Toddlers are a mischievous and observant class of babies who can spot plastic toys, bubble blowers, balloons, ice cream stalls and everything else half a kilometre away, and our toddler was among the crème de la crème of mischievous toddlers.
As parents, you have to consider it a win if you go back home or to the hotel with less than three new items for your toddler.
It had been a hot morning where we had all lapped up ice creams by the beach, and despite some meek protests by our toddler to buy some other stuff, we returned to the hotel empty-handed, soaking in our victory of the day.
Just as I was about to turn on the air conditioner, I froze. There, between the vents of the AC was a mini crime scene.
Framed between the vents with its legs splayed out, lay an unfortunate member of the rodent family, who was for all intents and purposes, dead.
There’s a rat in the air conditioner, I told my wife, trying to suppress the alarm that usually accompanies such a statement.
After a couple of high-pitched shrieks from the other end, I dialled the reception and explained the sitch.

I expected housekeeping to come in with the required tools, remove the objectionable content from the room and sanitise the place. But what we got was an electrician who directly grabbed the remote from the table, turned on the AC and gave me a clueless expression that said, “Why did you call me here? Don’t you know how to turn on an AC?”.
My attempted explanations of “Rat, rat” and feeble pointing didn’t get his attention. That’s when I stood on the bed and pointed more closely, with a louder cry of “RAT!”
Finally the electrician seemed to understand, and he was horrified when he realised. “Oh! Sorry sir,” He said, huffing off. He came back with the required tools, and managed to remove the rat. “Ok sir,” he tried to leave.
“Can’t you change our room? Or at least sanitise this one?” I asked. The electrician looked at me blankly as if removing dead rats from air conditioners was a commonplace occurrence that didn’t warrant anything like changing your room or extra cleaning. Finally he said, “Ok sir, we will do it by evening.” But it still remains a mystery what “it” was, and whether “it” was actually carried out.
On day 2, our toddler decided to have a game of running and catching from our room on the first floor to the reception on the ground floor. The trouble was, the wooden steps to head downstairs had a blend of undesirable characteristics:
- Old and creaky
- Winding
- Steep
Toddlers can navigate nearly any terrain with their tiny frames and nimble toes. Grownups, especially those trying to chase toddlers, acquire an unwieldy manner that makes them clumsy oafs.
As I chased her down the stairs and ran after her, I missed spotting the flower uruli (Heavy vessel filled with water and floating flowers) at the base of the stairs. Before I could realign my coordinates, I tripped on it and fell. But what made it worse was that my angle of descent as I went down was so unfortunate that I fell sideways right into the vessel of water and flowers, causing a massive splash and ensuring that most of the flowers ended up crumpled on the floor.
This resulted in a pair of contrasting reactions: all a matter of perspective. The hotel staff were shocked beyond belief, while my partner was laughing: both parties couldn’t imagine that someone had messed up so badly that they didn’t spot a huge vessel of water that was dead centre of the reception area. Weren’t these urulis meant to be spotted and admired?
With my left knee and foot hurting and my pants now sogging wet, I limped back to our room to recuperate a bit, while my partner half apologetically, half laughingly went in search of the toddler who had caused this furore and who had seemingly disappeared from the face of the earth.
Barring these, the trip was filled with pleasant memories too. we visited most of Kochi’s landmarks like:
- Jew Town: bursting with colour, cafes, and shopping opportunities. A quaint little synagogue to boot.
- Mattanchery palace: Simple and elegant, packed with history.
- Took the ferry to Marine Drive.
- Marine drive: What a place to catch the beautiful sunset.
- Many other spots, including the Kerala folklore museum, beaches, sea view restaurants.

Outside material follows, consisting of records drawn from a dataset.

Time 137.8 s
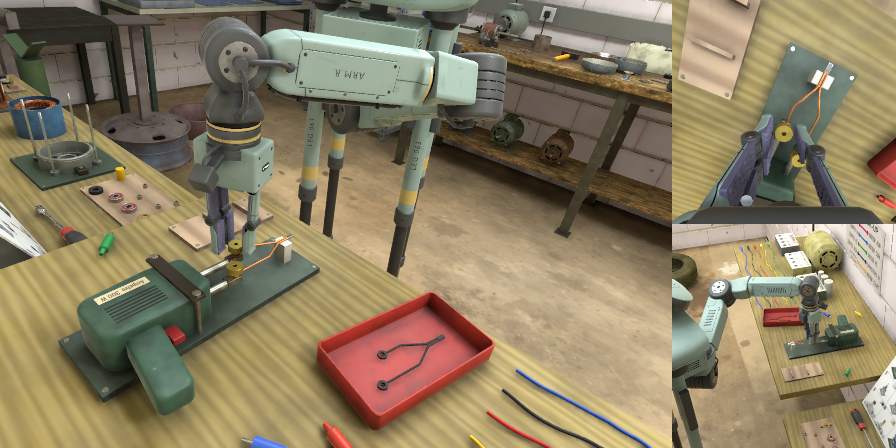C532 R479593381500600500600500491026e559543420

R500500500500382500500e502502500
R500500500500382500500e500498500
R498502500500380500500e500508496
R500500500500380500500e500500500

We even went on a long, peaceful boat ride down the backwaters, where we could hear only the sound of the boat slicing through the water, the sound of the oars, the calls of birds.. And a toddler’s voice piercing the peaceful silence with high-pitched squeals and a barrage of questions.
When it was time for us to leave on the morning of Day 4, we were obviously late, savouring our buffet breakfast. We hurriedly packed, dumping our clothes into suitcases.
When we locked up and wanted to check out, I suddenly couldn’t find one of my Crocs. Frantically searching everywhere in every corner of the room, I didn’t manage to spot it. Perhaps I had dumped it along with clothes in one of the suitcases? I hurriedly emptied the suitcase on the floor and rummaged through the clothes pile — still no Croc.
It was time to leave. We’d miss the flight if I delayed any longer. At the desk, I told the puzzled receptionist my tale and asked if they had any spare footwear, but he was in a constant state of disbelief. How could one piece of footwear simply disappear from a locked room?
I told him that we didn’t have time to ponder the intricacies of this mystery; but this was evidently too much for him to take, so he dispatched a few staff members to investigate.
Finally, one of the staff members turned up with a triumphant expression and a battered Croc hanging from his hand.
This is what it looked like:

It seemed to me that after the rodent in the AC incident, one member or several members of the same clan had decided to exact revenge on an unsuspecting me.
The Croc was chewed up in several places, but I didn’t have a choice: the clock was ticking and I didn’t want to leave barefoot. Besides, I had spent over 4k on these shoes, and didn’t want to just throw them away.
While the receptionist and the staff were arguing if it was a rat or a dog that was responsible for this (One of them wondered if rats had the strength to carry a size 9 Croc from the first floor to the ground floor), I grabbed some hand sanitiser and tissues and got to work. Scrub scrub scrub, right in the lobby. That was the best I could do.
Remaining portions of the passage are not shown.